The decline of infectious death has made city living, in particular, considerably safer. In many of the world’s poorest cities today, most urban population growth isn’t due to migration like it was through most of history, but rather to city residents having children that survive longer than their rural cousins. That’s a complete reversal from the past, and helps to account for the global growth of cities. Today, the majority of the world’s population, four billion people, live in urban areas. And urbanization has always been a key to economic dynamism. Putting producers and consumers close to each other helps both benefit from scale and diversity: a better workforce, cheaper products, and more variety. Urban areas are also the centers of technology advancement because entrepreneurs and inventors learn from each other. In the United States, 96% of new product innovations occur in metropolitan areas. Half of the world’s population that lives in towns and cities generates more than 80% of global output.
4. We face pandemic risks more than ever before.
It would be great to think that COVID-19 was a one-off, but since 1970, we’ve seen the emergence of a host of new infections, as well as re-emerging and evolving diseases. That’s because connections and close living are still the spur to infectious death that they’ve always been, and we’re more close and more connected than ever before. A single crowded New York subway car can hold about 250 people. Through much of history, the great majority of humans have lived in communities of that size or smaller. And in an age before motorized transport or decent roads, many people barely left their village.
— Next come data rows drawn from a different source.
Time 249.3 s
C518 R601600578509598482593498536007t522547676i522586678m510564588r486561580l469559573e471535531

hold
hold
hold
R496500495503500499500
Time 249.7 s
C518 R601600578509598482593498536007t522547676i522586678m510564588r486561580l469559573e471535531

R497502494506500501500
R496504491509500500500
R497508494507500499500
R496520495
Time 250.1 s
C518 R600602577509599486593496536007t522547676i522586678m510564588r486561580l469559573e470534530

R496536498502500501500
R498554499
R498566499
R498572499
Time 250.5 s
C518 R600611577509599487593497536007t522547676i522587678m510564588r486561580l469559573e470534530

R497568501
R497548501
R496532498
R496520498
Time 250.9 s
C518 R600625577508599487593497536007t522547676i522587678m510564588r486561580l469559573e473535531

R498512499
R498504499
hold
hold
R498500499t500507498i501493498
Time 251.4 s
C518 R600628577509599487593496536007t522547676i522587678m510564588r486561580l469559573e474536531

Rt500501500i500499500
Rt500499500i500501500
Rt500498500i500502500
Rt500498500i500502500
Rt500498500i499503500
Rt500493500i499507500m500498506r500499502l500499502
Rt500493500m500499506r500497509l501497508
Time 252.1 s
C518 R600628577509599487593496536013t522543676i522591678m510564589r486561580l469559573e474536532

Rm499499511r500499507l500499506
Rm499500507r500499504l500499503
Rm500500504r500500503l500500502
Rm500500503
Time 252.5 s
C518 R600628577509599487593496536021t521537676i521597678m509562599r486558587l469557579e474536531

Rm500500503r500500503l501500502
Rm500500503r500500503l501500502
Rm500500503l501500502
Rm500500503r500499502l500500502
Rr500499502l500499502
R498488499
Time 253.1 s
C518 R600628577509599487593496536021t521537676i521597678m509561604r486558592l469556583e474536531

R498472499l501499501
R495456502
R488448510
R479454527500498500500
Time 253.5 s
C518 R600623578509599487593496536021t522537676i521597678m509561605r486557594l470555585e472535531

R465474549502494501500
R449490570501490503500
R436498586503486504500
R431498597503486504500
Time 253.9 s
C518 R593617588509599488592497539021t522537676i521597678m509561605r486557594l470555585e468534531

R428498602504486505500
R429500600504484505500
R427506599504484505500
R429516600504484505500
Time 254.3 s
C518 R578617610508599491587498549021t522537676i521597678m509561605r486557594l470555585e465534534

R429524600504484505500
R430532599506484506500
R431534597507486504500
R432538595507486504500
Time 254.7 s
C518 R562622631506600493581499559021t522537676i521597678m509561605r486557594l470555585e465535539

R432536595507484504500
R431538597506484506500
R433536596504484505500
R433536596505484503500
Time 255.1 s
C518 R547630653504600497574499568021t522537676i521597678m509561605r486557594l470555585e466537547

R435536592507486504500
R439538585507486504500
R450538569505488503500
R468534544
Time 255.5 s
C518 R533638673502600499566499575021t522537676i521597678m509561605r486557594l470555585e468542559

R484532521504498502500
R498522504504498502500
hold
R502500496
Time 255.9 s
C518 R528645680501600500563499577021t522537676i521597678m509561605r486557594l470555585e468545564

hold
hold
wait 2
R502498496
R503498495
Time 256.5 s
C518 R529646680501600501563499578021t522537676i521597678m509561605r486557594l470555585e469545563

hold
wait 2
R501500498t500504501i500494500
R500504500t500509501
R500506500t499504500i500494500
Today, diseases are far more likely to find new hosts before they burn out.
“We are simply too close and connected to rely on closing borders to protect us.”
Add to that the burgeoning population of farm animals, the original source of some of our most deadly infections. The number of chickens worldwide, for example, has climbed from 3.9 billion in 1961 to 21.7 billion today. More than three quarters of those chickens are raised in huge factory farms, and those farms often use antibiotics that speed growth, but also give microbes a leg up in developing resistance to the medicines meant to kill them.
Finally, over longer distances, the old mechanisms of disease spread have sped up as well. When tourists can travel around the world in a day or two, so can their diseases, and more than a billion international trips are taken worldwide in the course of a normal year. The global world of cities supports a considerably higher quality of life for humanity, but 2020 has demonstrated that it can be brought to its knees by emerging infection.
5. The only way we can stay safe in the future is to get closer.
We are simply too close and connected to rely on closing borders to protect us. Since we can’t and shouldn’t go back to a human population that is few, spread out, and disconnected, the only solution to our infectious challenge is to use the immense innovative power of our connected world to develop more effective responses to new disease threats. That means improving sanitation in cities, establishing non-factory farms, and using our existing tools, from antibiotics to vaccination, with the care and the urgency they deserve. And when it comes to new outbreaks, it means the rapid introduction of track and test regimes, along with quarantine systems that stop spread within countries. It means speeding up research and delivery of tests, treatments, and vaccines. And crucially, it means global cooperation to tackle microbes that have no respect for borders.